Inadequate pulmonary blood flow may occur due to hypovolemia or increased pulmonary vascular resistance (PVR) [13]. Although positive intrathoracic pressure may limit antegrade flow or even reverse flow in these systemic venous beds [23], controlled ventilation is used for prolonged and major surgery. Controlled ventilation with a ventilator strategy of low mean airway pressure, moderate alkalosis (PH=7.45, pCO2=35 mmHg), tidal volume of 5-6 ml/kg, low respiratory rate, short inspiratory times, low PEEP usually allow adequate pulmonary blood flow with minimal hemodynamic effects [7].

Surgical intervention may be associated with possible neuronal damage to the thalamus and the mammillothalamic tract, that is more in cases of developing brains of pediatric population and damage to nerves in the surgical site vicinity. Our patient had developed DI during the postoperative period that was managed with intranasal desmopressin along with fluid management and UOP monitoring each hour [5,6]. Postoperatively, these patients should be admitted to a monitored unit (ICU) to maintaining adequate analgesia, ensuring adequate ventilation, fluid management and providing supplemental oxygen are essential [7]. Also monitoring of UOP, fluid management and controlling of any endocrinal emergency [1].


The most significant risk in this patient condition combined with Fontan physiology is the acute cardio-vascular collapse at induction of anesthesia, loss of reserve due to hypovolemia because of the high UOP and possible surgical bleeding.

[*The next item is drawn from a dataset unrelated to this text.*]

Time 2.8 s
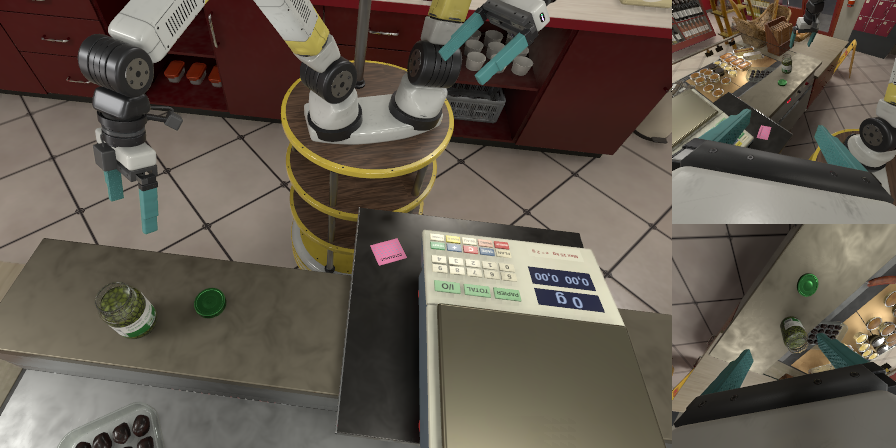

That’s why generous IV fluid resuscitation to more than normal filling of the heart, slow titration of aesthetic agents to minimize excessive peak depressant effects, care to minimize the circulatory effects of positive pressure ventilation, intensive and invasive monitoring of the circulation throughout the procedure and rapid access to cardiovascular resuscitation drugs such as inotropes and vasopressors are corner-stones of management in such a case.